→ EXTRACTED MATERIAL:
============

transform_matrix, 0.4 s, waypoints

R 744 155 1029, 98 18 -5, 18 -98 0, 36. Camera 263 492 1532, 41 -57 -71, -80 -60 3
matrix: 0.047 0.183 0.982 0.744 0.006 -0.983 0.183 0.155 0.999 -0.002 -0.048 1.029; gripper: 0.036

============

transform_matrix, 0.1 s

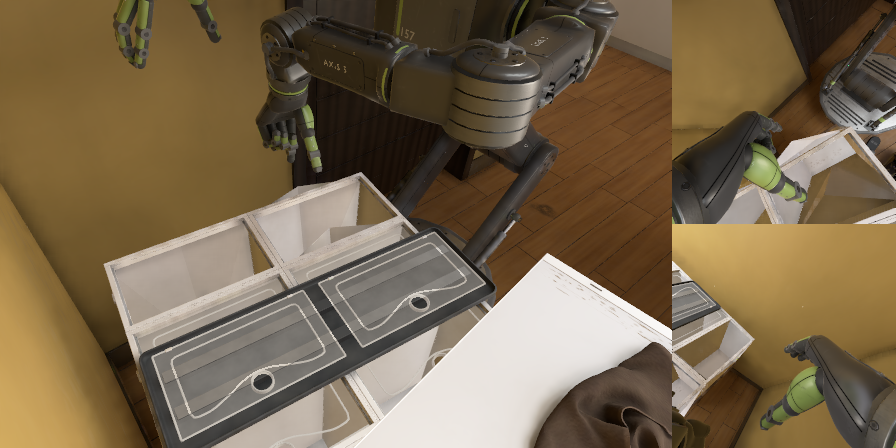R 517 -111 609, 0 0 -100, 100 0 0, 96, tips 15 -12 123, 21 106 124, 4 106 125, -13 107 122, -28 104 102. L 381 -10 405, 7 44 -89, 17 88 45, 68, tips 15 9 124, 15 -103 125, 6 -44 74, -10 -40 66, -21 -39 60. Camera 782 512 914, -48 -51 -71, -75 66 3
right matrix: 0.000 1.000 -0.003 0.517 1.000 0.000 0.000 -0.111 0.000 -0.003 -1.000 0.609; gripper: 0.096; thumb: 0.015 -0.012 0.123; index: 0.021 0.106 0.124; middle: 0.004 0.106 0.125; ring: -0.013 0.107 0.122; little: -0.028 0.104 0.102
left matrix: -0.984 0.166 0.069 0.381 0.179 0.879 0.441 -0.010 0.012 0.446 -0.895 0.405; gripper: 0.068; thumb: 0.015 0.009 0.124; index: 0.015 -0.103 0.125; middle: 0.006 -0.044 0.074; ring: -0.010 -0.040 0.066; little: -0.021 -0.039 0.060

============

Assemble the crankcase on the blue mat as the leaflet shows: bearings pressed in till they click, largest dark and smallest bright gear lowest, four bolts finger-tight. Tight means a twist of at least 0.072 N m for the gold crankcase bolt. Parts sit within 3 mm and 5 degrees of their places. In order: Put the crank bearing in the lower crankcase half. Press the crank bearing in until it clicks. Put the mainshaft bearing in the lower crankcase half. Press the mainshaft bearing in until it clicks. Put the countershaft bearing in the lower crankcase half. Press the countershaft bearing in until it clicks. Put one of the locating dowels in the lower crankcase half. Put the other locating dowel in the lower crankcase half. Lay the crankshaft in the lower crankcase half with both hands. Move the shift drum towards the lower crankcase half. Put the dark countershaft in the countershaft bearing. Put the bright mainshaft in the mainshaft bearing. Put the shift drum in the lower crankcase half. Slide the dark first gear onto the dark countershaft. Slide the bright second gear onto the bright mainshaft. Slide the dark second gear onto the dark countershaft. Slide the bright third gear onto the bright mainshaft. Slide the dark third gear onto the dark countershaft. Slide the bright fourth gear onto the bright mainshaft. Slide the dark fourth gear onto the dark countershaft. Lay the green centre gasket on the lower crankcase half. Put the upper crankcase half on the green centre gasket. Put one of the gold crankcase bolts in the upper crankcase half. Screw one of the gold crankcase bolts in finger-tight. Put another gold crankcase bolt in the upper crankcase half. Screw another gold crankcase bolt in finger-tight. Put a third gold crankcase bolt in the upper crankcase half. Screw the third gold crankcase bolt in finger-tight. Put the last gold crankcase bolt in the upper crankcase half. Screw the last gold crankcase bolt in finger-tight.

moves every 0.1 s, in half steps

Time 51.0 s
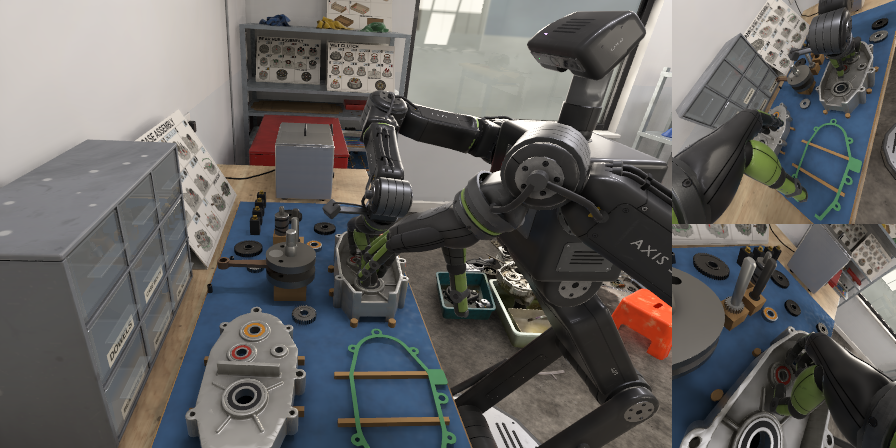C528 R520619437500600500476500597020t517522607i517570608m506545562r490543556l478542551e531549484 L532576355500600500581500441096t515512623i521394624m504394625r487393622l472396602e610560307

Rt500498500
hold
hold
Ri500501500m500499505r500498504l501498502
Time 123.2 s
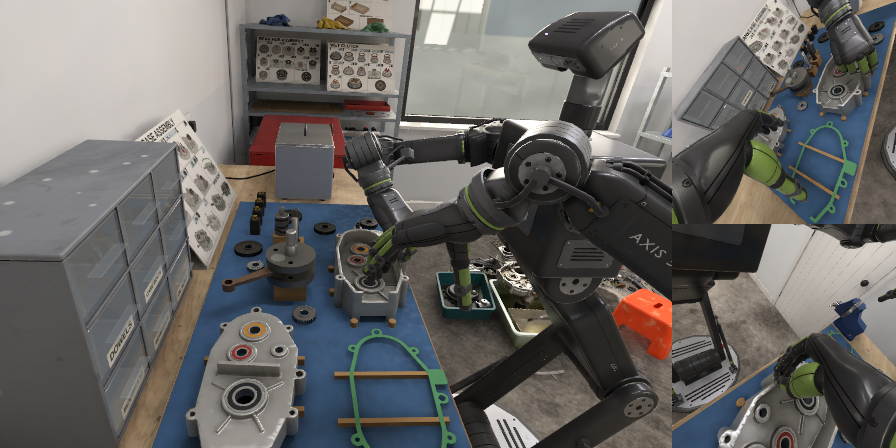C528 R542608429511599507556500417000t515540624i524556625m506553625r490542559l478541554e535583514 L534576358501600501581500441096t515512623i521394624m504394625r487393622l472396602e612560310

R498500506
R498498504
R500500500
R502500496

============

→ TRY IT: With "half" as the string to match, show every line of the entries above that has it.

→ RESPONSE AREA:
Assemble the crankcase on the blue mat as the leaflet shows: bearings pressed in till they click, largest dark and smallest bright gear lowest, four bolts finger-tight. Tight means a twist of at least 0.072 N m for the gold crankcase bolt. Parts sit within 3 mm and 5 degrees of their places. In order: Put the crank bearing in the lower crankcase half. Press the crank bearing in until it clicks. Put the mainshaft bearing in the lower crankcase half. Press the mainshaft bearing in until it clicks. Put the countershaft bearing in the lower crankcase half. Press the countershaft bearing in until it clicks. Put one of the locating dowels in the lower crankcase half. Put the other locating dowel in the lower crankcase half. Lay the crankshaft in the lower crankcase half with both hands. Move the shift drum towards the lower crankcase half. Put the dark countershaft in the countershaft bearing. Put the bright mainshaft in the mainshaft bearing. Put the shift drum in the lower crankcase half. Slide the dark first gear onto the dark countershaft. Slide the bright second gear onto the bright mainshaft. Slide the dark second gear onto the dark countershaft. Slide the bright third gear onto the bright mainshaft. Slide the dark third gear onto the dark countershaft. Slide the bright fourth gear onto the bright mainshaft. Slide the dark fourth gear onto the dark countershaft. Lay the green centre gasket on the lower crankcase half. Put the upper crankcase half on the green centre gasket. Put one of the gold crankcase bolts in the upper crankcase half. Screw one of the gold crankcase bolts in finger-tight. Put another gold crankcase bolt in the upper crankcase half. Screw another gold crankcase bolt in finger-tight. Put a third gold crankcase bolt in the upper crankcase half. Screw the third gold crankcase bolt in finger-tight. Put the last gold crankcase bolt in the upper crankcase half. Screw the last gold crankcase bolt in finger-tight.
moves every 0.1 s, in half steps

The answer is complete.